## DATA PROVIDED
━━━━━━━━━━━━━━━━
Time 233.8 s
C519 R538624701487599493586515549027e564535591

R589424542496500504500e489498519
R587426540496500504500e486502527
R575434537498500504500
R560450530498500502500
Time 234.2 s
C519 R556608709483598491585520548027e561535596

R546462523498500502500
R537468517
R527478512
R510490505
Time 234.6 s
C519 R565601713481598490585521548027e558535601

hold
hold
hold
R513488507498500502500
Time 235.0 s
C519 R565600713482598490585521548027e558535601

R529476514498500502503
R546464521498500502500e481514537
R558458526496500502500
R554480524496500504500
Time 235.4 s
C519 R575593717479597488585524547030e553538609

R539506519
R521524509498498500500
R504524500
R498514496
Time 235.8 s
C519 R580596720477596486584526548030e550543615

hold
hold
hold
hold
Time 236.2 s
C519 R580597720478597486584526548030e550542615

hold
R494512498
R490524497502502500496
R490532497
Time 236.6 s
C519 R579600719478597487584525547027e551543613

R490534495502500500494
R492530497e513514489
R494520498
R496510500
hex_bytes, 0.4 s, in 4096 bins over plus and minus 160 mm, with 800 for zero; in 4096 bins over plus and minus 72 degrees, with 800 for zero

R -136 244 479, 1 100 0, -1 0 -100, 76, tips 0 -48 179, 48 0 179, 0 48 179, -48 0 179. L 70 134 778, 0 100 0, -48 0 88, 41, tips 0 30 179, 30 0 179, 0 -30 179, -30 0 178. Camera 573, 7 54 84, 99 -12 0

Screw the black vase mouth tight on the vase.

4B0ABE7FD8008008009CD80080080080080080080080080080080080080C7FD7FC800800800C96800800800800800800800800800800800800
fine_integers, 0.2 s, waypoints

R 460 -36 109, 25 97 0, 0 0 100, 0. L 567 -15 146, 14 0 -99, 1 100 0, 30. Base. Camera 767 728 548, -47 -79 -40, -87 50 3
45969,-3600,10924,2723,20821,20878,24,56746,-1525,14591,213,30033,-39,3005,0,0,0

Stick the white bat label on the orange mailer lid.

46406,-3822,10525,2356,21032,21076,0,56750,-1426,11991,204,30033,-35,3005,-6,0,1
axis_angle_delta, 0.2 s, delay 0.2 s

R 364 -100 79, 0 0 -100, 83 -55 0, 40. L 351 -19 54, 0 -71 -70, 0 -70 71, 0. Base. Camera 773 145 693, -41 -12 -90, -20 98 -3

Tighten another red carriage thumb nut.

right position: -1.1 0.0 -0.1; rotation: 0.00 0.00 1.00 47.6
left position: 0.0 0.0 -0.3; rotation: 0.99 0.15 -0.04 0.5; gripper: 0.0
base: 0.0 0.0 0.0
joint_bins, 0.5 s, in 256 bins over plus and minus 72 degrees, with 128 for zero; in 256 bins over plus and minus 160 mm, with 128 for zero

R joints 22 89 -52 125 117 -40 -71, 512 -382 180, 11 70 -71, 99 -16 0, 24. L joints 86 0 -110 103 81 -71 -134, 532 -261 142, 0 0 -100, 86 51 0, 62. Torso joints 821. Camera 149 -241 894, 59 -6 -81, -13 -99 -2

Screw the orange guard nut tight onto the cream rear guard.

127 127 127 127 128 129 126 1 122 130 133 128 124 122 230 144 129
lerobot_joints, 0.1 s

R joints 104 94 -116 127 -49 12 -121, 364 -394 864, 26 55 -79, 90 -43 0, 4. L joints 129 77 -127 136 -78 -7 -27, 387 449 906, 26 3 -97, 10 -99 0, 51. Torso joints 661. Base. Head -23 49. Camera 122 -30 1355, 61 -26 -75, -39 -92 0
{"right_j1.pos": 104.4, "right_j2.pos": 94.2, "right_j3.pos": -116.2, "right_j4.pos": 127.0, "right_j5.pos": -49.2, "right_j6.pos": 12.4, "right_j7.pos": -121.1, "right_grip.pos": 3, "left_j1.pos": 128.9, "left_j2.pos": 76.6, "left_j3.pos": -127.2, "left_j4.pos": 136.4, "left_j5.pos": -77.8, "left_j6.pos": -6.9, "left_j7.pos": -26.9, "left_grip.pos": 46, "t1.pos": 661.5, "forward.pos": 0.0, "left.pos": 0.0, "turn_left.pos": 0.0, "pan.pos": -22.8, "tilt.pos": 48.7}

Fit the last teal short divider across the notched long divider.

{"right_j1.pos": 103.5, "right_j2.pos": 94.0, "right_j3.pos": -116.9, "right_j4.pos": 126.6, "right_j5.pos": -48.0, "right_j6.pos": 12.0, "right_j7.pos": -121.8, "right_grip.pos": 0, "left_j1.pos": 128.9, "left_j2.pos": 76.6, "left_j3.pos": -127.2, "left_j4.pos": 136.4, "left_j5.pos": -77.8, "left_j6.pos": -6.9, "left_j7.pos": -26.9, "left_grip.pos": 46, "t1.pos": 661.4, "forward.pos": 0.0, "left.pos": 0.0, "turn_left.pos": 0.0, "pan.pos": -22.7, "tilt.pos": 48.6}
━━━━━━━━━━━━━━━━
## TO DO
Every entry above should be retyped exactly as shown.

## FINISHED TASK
Time 233.8 s
C519 R538624701487599493586515549027e564535591

R589424542496500504500e489498519
R587426540496500504500e486502527
R575434537498500504500
R560450530498500502500
Time 234.2 s
C519 R556608709483598491585520548027e561535596

R546462523498500502500
R537468517
R527478512
R510490505
Time 234.6 s
C519 R565601713481598490585521548027e558535601

hold
hold
hold
R513488507498500502500
Time 235.0 s
C519 R565600713482598490585521548027e558535601

R529476514498500502503
R546464521498500502500e481514537
R558458526496500502500
R554480524496500504500
Time 235.4 s
C519 R575593717479597488585524547030e553538609

R539506519
R521524509498498500500
R504524500
R498514496
Time 235.8 s
C519 R580596720477596486584526548030e550543615

hold
hold
hold
hold
Time 236.2 s
C519 R580597720478597486584526548030e550542615

hold
R494512498
R490524497502502500496
R490532497
Time 236.6 s
C519 R579600719478597487584525547027e551543613

R490534495502500500494
R492530497e513514489
R494520498
R496510500
hex_bytes, 0.4 s, in 4096 bins over plus and minus 160 mm, with 800 for zero; in 4096 bins over plus and minus 72 degrees, with 800 for zero

R -136 244 479, 1 100 0, -1 0 -100, 76, tips 0 -48 179, 48 0 179, 0 48 179, -48 0 179. L 70 134 778, 0 100 0, -48 0 88, 41, tips 0 30 179, 30 0 179, 0 -30 179, -30 0 178. Camera 573, 7 54 84, 99 -12 0

Screw the black vase mouth tight on the vase.

4B0ABE7FD8008008009CD80080080080080080080080080080080080080C7FD7FC800800800C96800800800800800800800800800800800800
fine_integers, 0.2 s, waypoints

R 460 -36 109, 25 97 0, 0 0 100, 0. L 567 -15 146, 14 0 -99, 1 100 0, 30. Base. Camera 767 728 548, -47 -79 -40, -87 50 3
45969,-3600,10924,2723,20821,20878,24,56746,-1525,14591,213,30033,-39,3005,0,0,0

Stick the white bat label on the orange mailer lid.

46406,-3822,10525,2356,21032,21076,0,56750,-1426,11991,204,30033,-35,3005,-6,0,1
axis_angle_delta, 0.2 s, delay 0.2 s

R 364 -100 79, 0 0 -100, 83 -55 0, 40. L 351 -19 54, 0 -71 -70, 0 -70 71, 0. Base. Camera 773 145 693, -41 -12 -90, -20 98 -3

Tighten another red carriage thumb nut.

right position: -1.1 0.0 -0.1; rotation: 0.00 0.00 1.00 47.6
left position: 0.0 0.0 -0.3; rotation: 0.99 0.15 -0.04 0.5; gripper: 0.0
base: 0.0 0.0 0.0
joint_bins, 0.5 s, in 256 bins over plus and minus 72 degrees, with 128 for zero; in 256 bins over plus and minus 160 mm, with 128 for zero

R joints 22 89 -52 125 117 -40 -71, 512 -382 180, 11 70 -71, 99 -16 0, 24. L joints 86 0 -110 103 81 -71 -134, 532 -261 142, 0 0 -100, 86 51 0, 62. Torso joints 821. Camera 149 -241 894, 59 -6 -81, -13 -99 -2

Screw the orange guard nut tight onto the cream rear guard.

127 127 127 127 128 129 126 1 122 130 133 128 124 122 230 144 129
lerobot_joints, 0.1 s

R joints 104 94 -116 127 -49 12 -121, 364 -394 864, 26 55 -79, 90 -43 0, 4. L joints 129 77 -127 136 -78 -7 -27, 387 449 906, 26 3 -97, 10 -99 0, 51. Torso joints 661. Base. Head -23 49. Camera 122 -30 1355, 61 -26 -75, -39 -92 0
{"right_j1.pos": 104.4, "right_j2.pos": 94.2, "right_j3.pos": -116.2, "right_j4.pos": 127.0, "right_j5.pos": -49.2, "right_j6.pos": 12.4, "right_j7.pos": -121.1, "right_grip.pos": 3, "left_j1.pos": 128.9, "left_j2.pos": 76.6, "left_j3.pos": -127.2, "left_j4.pos": 136.4, "left_j5.pos": -77.8, "left_j6.pos": -6.9, "left_j7.pos": -26.9, "left_grip.pos": 46, "t1.pos": 661.5, "forward.pos": 0.0, "left.pos": 0.0, "turn_left.pos": 0.0, "pan.pos": -22.8, "tilt.pos": 48.7}

Fit the last teal short divider across the notched long divider.

{"right_j1.pos": 103.5, "right_j2.pos": 94.0, "right_j3.pos": -116.9, "right_j4.pos": 126.6, "right_j5.pos": -48.0, "right_j6.pos": 12.0, "right_j7.pos": -121.8, "right_grip.pos": 0, "left_j1.pos": 128.9, "left_j2.pos": 76.6, "left_j3.pos": -127.2, "left_j4.pos": 136.4, "left_j5.pos": -77.8, "left_j6.pos": -6.9, "left_j7.pos": -26.9, "left_grip.pos": 46, "t1.pos": 661.4, "forward.pos": 0.0, "left.pos": 0.0, "turn_left.pos": 0.0, "pan.pos": -22.7, "tilt.pos": 48.6}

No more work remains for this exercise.